Tale orientamento viene rivisto dai Giudici della Suprema Corte di Cassazione con la sentenza n. 4069/2018. Il caso affrontato dai togati riguardava una dipendente delle Poste in regime di part time verticale che si era vista riporporzionale, dal proprio datore di lavoro i giorni di permesso legge 104/92 da 3 a 2 giorni mensili.

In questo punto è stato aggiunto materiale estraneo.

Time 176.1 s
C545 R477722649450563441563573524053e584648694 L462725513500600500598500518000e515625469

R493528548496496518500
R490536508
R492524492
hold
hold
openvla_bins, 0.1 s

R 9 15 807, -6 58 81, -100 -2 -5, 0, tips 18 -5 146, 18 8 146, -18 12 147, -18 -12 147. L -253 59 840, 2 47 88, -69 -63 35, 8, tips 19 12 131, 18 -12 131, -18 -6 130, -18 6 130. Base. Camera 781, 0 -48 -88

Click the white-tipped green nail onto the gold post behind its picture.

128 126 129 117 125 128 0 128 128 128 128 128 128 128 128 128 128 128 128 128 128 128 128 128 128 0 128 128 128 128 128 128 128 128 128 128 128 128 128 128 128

La Suprema Corte, nell’analizzare il caso di fattispecie sancisce alcuni principi estremamente importati:
” il permesso mensile retribuito di cui all’art. 33, comma 3, L. 104/1992 costituisce espressione dello Stato sociale che eroga una provvidenza in forma indiretta, tramite facilitazioni e incentivi ai congiunti che si fanno carico dell’assistenza di un parente disabile grave”.
“Si tratta, in definitiva, di una misura destinata alla tutela della salute psico-fisica del disabile quale diritto fondamentale dell’individuo tutelato dall’art. 32 Cost., che rientra tra i diritti inviolabili che la Repubblica riconosce e garantisce all’uomo, sia come singolo che nelle formazioni sociali ove si svolge la sua personalità (art. 2 Cost.)”.
Tenuto conto , pertanto, delle finalità dell’istituto disciplinato dall’ad 33 della L n 104/1992, come sopra evidenziate attinenti a diritti fondamentali dell’individuo, deve concludersi che il diritto ad usufruire dei permessi costituisce un diritto del lavoratore non comprimibile e da riconoscersi in misura identica a quella del lavoratore a tempo pieno.

Per sintetizzare quanto sopra detto
I docenti in part time verticale, qualora svolgano il proprio servizio settimanale su 3 giorni rispetto ai 5 normalmente richiesti il permesso mensile previsto dalla legge 104/1992 art. 33 comma 3 ( 3 giorni mensili) è fruibile per intero. L’articolazione su 3 giorni supera il 50% della prestazione ordinaria.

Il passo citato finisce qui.